The sign \(-kx\) shows that the wave travels in the positive \(x\)-direction.

Two points on a wave are separated by \(\dfrac{3\lambda}{8}\). What is the phase difference between them?

  1. \(45^\circ\)
  2. \(90^\circ\)
  3. \(135^\circ\)
  4. \(270^\circ\)
Explanation

One wavelength corresponds to a phase difference of:

\[
360^\circ
\]

Therefore:

\[
\Delta\phi=
\frac{3\lambda/8}{\lambda}\times360^\circ
\]

\[
\Delta\phi=
\frac{3}{8}\times360^\circ
\]

\[
\Delta\phi=135^\circ
\]

Phase difference tells how far two particles are apart in their oscillation cycle.

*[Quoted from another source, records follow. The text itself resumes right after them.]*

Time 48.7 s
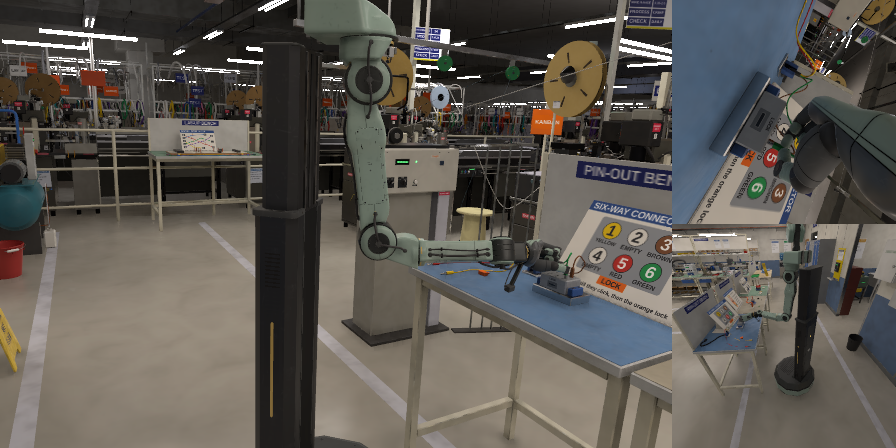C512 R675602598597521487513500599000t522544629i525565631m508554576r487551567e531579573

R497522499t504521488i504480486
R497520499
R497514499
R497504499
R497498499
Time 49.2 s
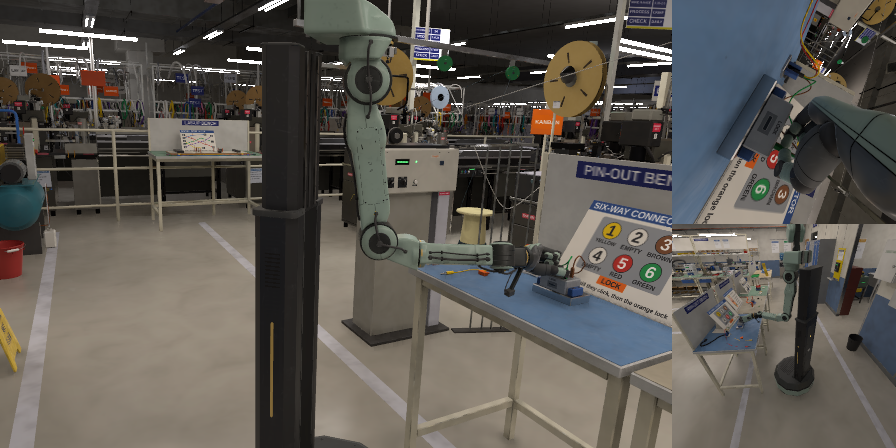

A string of length \(1.20\text{ m}\) is fixed at both ends. Its wave speed is \(240\text{ m/s}\). What is its fundamental frequency?

  1. \(50\text{ Hz}\)
  2. \(100\text{ Hz}\)
  3. \(200\text{ Hz}\)
  4. \(400\text{ Hz}\)
Explanation

For a string fixed at both ends, the fundamental mode has:

\[
L=\frac{\lambda_1}{2}
\]

Therefore:

\[
\lambda_1=2L
\]

\[
\lambda_1=2(1.20)
\]

\[
\lambda_1=2.40\text{ m}
\]

Frequency is:

\[
f_1=\frac{v}{\lambda_1}
\]

\[
f_1=\frac{240}{2.40}
\]

\[
f_1=100\text{ Hz}
\]

The fundamental frequency is the lowest possible standing-wave frequency.

A string fixed at both ends vibrates in its third harmonic. How many antinodes are present?

  1. 1
  2. 2
  3. 3
  4. 4
Explanation

For a string fixed at both ends, the \(n\)-th harmonic has:

\[
n
\]

antinodes and:

\[
n+1
\]

nodes, including the two fixed ends.

Therefore, the third harmonic has:

\[
3
\]

antinodes.

It also has four nodes: one at each end and two inside the string.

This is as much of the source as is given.